Als ich mir heute überlegte, wie die Debatte verlaufen könnte, hatte ich die Hoffnung, dass es keine reine Energiedebatte werden möge. Der Antrag ist auch nicht in diese Richtung gestellt. Es begann auch ganz in dieser Hoffnung, die ich hatte. Aber es glitt immer mehr in eine, wie wir sie
schon mehrfach hatten, relativ abstrakte Strom- und Energiedebatte ab. Das war zumindest nicht
meine Absicht. Aber man weiß ja nie, wenn es beginnt, wohin man sich dann in seinem Redefluss
begibt.
Von daher ist meine Hoffnung für diese Debatte nicht aufgegangen, denn ich hätte mir gewünscht,
dass nicht allgemein über Strompreise, wie das zustande gekommen ist und wie sich das demnächst verändern könnte, diskutiert würde, sondern wirklich einmal darüber, wie die Menschen
am Einkommensrand unserer Gesellschaft damit zurechtkommen und wie wir ihnen solidarisch
helfen müssen. Das war unsere vordergründige Absicht. Nur bei Frau Herrmann konnte ich zumindest erkennen, dass sie in diese Richtung mitgedacht hat. Selbst Herr Krauß, der sich immer so als
der soziale Sachwalter der CDU aufschwingt, war plötzlich zum Umwelttheoretiker
aufgestiegen. Hört, hört!
Ich denke, meine sehr verehrten Damen und Herren, es war eine Debatte, wie man sie hier schon
mehrfach hatte. Meine Hoffnung über die Wirkungen, die das Ganze besonders auf Menschen mit
niedrigem Einkommen hätte, ist nicht aufgegangen. Wir werden das Problem aber, auch wenn wir
uns nicht intensiv damit befassen, nicht verdrängen können. Sie können unsere Vorschläge ablehnen. Ich bin der Letzte, der der Auffassung ist, dass sie schon in jeder Hinsicht vollkommen sind.

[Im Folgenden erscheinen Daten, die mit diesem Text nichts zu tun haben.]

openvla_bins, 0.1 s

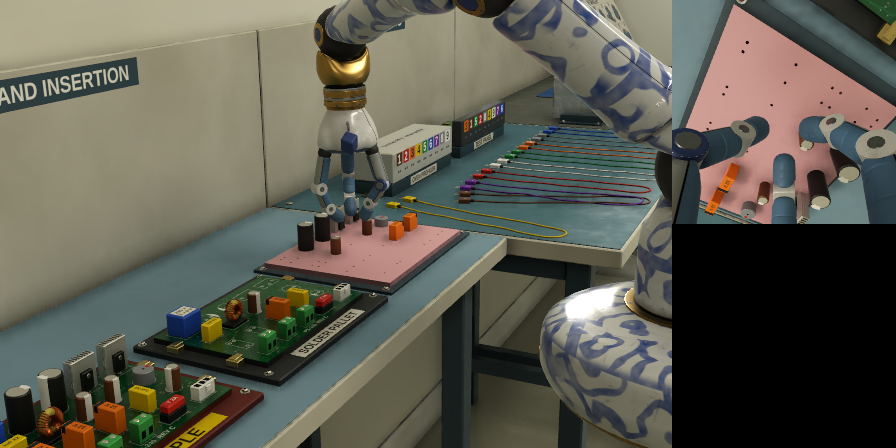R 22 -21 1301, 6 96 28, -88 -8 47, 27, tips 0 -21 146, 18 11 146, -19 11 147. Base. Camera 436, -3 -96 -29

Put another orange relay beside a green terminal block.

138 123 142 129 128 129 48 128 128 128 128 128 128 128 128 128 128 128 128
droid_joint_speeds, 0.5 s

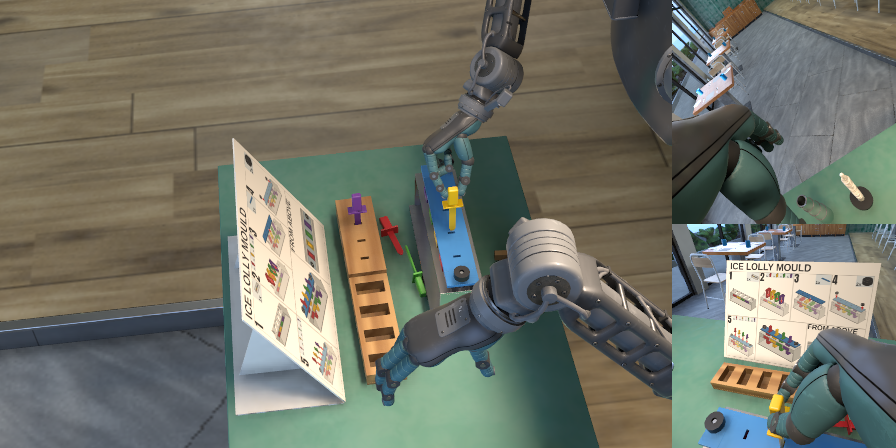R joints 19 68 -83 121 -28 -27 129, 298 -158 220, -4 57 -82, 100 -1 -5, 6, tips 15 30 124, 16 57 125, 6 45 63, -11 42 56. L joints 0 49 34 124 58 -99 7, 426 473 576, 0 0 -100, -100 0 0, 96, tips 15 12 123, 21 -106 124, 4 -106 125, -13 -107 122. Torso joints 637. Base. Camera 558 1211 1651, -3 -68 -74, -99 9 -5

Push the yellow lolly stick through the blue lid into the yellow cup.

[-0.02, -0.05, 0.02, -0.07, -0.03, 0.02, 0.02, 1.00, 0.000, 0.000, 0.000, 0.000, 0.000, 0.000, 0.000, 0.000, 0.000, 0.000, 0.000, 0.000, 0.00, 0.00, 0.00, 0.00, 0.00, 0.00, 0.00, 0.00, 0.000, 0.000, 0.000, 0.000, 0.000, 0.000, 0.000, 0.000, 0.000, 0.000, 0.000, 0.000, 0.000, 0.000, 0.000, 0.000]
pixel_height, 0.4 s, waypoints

Wir betreten auch hier Neuland. Aber was ich wenigstens von der Koalition erwarte, ist, dass sie
außer der Kritik an unseren Vorschlägen irgendwann einmal eigene Vorschläge bringen möge. Das
war nicht allgemein dahergeredet, wer verantwortlich ist für die Strompreiserhöhung und, und,
und. Das wissen wir alles.
Ich will wissen - genauso wie die Menschen in unserem Land -, wie das sozial abgefedert werden
kann; und genau das leisten Sie nicht.
Vielleicht hilft es Ihnen - ich weiß nicht, Herr Präsident, ob das geschäftsordnungsmäßig möglich
ist -; aber vielleicht können wir über die acht Punkte einzeln abstimmen, dann hätten Sie die
Chance, das noch ein bisschen zu üben.